ŻARY | Obiekt sportowy „Syrena” jest bardzo popularny. Gromadzi tłumy, ale niekoniecznie amatorów uprawiania sportu.
Akcja „Zostań w domu” to już przeszłość. A co można robić poza domem? Wiele ciekawych rzeczy. Jednak niektórzy upodobali sobie chyba śmiecenie i rozwalanie wszystkiego, co się pod rękę, albo nogę nawinie.
Praktycznie po każdym weekendzie pracownicy Miejskiego Ośrodka Sportu, Rekreacji i Wypoczynku mają pełne ręce roboty. Nie chodzi tylko o walające się butelki i śmieci. Nie chodzi też wyłącznie o samą Syrenę. Podobne rzeczy dzieją się w innych miejscach, którymi opiekuje się MOSRiW.
– Płoty wokół placu zabaw przy ul. Zwycięzców wyłamywane są regularnie, na Syrenie brakuje krzesełek, a nasi pracownicy na kolanach muszą wybierać szkło potłuczone na boiskach – wylicza Bogdan Kępiński, zastępca dyrektora MOSRiW w Żarach. – Pierwsze wycieczki na Syrenę zaczęły się wraz z łagodzeniem obostrzeń związanych z koronawirusem.
Chyba najczęstszym następstwem imprezowania w miejscach publicznych są połamane ławki i powyrywane siedziska. Regularnie pojawiają się dziury w ogrodzeniach, choćby przy Orlikach. Płot wokół placu zabaw przy ul. Ludowej też ucierpiał wielokrotnie, podobnie jak znajdujące się obok drewniane leżaki, z których wyrywane są lub łamane deseczki siedziska.
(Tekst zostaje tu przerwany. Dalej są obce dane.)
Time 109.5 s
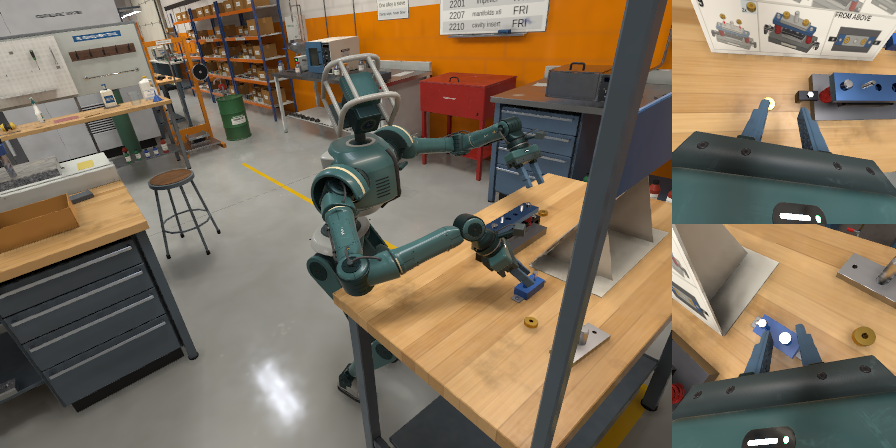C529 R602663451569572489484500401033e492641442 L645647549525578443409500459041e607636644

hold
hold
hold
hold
Na parkingach często walają się opakowania po hamburgerach, czy innych potrawach na szybko. Można zjeść w samochodzie, ale wyrzucić pozostałości do śmietnika, to już wykracza poza zdolności umysłowe niektórych. Łatwiej wywalić przez okno, gdzie popadnie. Betonowa ławka wyrwana z ziemi, a przy okazji kilka drzewek rosnących na terenie skateparku pomiędzy ulicami Chopina i Szymanowskiego. Przykładów nie brakuje.
– Niektórzy skarżą się na bałagan w mieście, ale on nie powstaje z niczego, sami go robimy – mówi wiceburmistrz Olaf Napiórkowski. – Żaden monitoring, żadna policja, straż miejska, ani pracownicy tych instytucji nie pomogą, gdy sami nie będziemy dbać, zwracać na to uwagi i wychowywać odpowiednio swoje dzieci. Jest u nas jakieś takie społeczne przyzwolenie na niszczenie publicznego mienia – dodaje.
– Wiele razy odbieraliśmy telefony następnego dnia, że coś zostało zniszczone, a w nocy słychać było hałasy – mówi Bogdan Kępiński. – To trochę spóźniona reakcja.
– Jak wszyscy nie zaczniemy reagować na takie zdarzenia, to pozostanie tylko syzyfowa praca sprzątania i naprawiania zniszczeń po wandalach – mówi Olaf Napiórkowski.